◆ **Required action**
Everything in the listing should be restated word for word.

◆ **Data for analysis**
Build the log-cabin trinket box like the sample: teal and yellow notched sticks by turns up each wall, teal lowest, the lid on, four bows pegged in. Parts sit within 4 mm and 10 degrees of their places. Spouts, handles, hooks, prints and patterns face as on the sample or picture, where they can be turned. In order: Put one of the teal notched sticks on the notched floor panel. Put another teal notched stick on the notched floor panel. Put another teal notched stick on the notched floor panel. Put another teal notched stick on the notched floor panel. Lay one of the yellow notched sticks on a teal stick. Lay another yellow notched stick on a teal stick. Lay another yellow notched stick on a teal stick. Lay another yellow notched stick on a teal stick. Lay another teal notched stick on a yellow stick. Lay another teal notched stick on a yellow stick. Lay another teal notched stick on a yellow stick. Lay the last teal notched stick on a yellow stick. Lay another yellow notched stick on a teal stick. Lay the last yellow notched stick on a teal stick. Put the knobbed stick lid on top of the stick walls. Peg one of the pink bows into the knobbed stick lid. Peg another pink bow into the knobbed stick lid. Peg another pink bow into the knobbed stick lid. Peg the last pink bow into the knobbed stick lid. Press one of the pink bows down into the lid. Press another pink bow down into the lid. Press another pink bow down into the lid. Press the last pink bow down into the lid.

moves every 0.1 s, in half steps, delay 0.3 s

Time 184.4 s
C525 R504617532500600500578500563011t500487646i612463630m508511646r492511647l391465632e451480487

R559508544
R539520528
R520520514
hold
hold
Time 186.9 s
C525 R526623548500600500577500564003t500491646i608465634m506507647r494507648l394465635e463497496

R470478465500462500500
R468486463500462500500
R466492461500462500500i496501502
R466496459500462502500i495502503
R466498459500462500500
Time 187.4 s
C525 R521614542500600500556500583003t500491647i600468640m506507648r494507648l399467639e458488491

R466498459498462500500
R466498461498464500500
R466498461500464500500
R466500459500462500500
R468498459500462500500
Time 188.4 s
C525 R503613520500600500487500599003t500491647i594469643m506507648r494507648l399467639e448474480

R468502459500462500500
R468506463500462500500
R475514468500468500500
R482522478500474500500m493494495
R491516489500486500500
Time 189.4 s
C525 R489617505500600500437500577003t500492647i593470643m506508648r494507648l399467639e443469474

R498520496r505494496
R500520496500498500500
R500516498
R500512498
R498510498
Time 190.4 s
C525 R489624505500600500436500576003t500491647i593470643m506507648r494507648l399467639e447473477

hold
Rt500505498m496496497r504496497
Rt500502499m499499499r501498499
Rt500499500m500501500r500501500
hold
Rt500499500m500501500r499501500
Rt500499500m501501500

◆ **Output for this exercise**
Build the log-cabin trinket box like the sample: teal and yellow notched sticks by turns up each wall, teal lowest, the lid on, four bows pegged in. Parts sit within 4 mm and 10 degrees of their places. Spouts, handles, hooks, prints and patterns face as on the sample or picture, where they can be turned. In order: Put one of the teal notched sticks on the notched floor panel. Put another teal notched stick on the notched floor panel. Put another teal notched stick on the notched floor panel. Put another teal notched stick on the notched floor panel. Lay one of the yellow notched sticks on a teal stick. Lay another yellow notched stick on a teal stick. Lay another yellow notched stick on a teal stick. Lay another yellow notched stick on a teal stick. Lay another teal notched stick on a yellow stick. Lay another teal notched stick on a yellow stick. Lay another teal notched stick on a yellow stick. Lay the last teal notched stick on a yellow stick. Lay another yellow notched stick on a teal stick. Lay the last yellow notched stick on a teal stick. Put the knobbed stick lid on top of the stick walls. Peg one of the pink bows into the knobbed stick lid. Peg another pink bow into the knobbed stick lid. Peg another pink bow into the knobbed stick lid. Peg the last pink bow into the knobbed stick lid. Press one of the pink bows down into the lid. Press another pink bow down into the lid. Press another pink bow down into the lid. Press the last pink bow down into the lid.

moves every 0.1 s, in half steps, delay 0.3 s

Time 184.4 s
C525 R504617532500600500578500563011t500487646i612463630m508511646r492511647l391465632e451480487

R559508544
R539520528
R520520514
hold
hold
Time 186.9 s
C525 R526623548500600500577500564003t500491646i608465634m506507647r494507648l394465635e463497496

R470478465500462500500
R468486463500462500500
R466492461500462500500i496501502
R466496459500462502500i495502503
R466498459500462500500
Time 187.4 s
C525 R521614542500600500556500583003t500491647i600468640m506507648r494507648l399467639e458488491

R466498459498462500500
R466498461498464500500
R466498461500464500500
R466500459500462500500
R468498459500462500500
Time 188.4 s
C525 R503613520500600500487500599003t500491647i594469643m506507648r494507648l399467639e448474480

R468502459500462500500
R468506463500462500500
R475514468500468500500
R482522478500474500500m493494495
R491516489500486500500
Time 189.4 s
C525 R489617505500600500437500577003t500492647i593470643m506508648r494507648l399467639e443469474

R498520496r505494496
R500520496500498500500
R500516498
R500512498
R498510498
Time 190.4 s
C525 R489624505500600500436500576003t500491647i593470643m506507648r494507648l399467639e447473477

hold
Rt500505498m496496497r504496497
Rt500502499m499499499r501498499
Rt500499500m500501500r500501500
hold
Rt500499500m500501500r499501500
Rt500499500m501501500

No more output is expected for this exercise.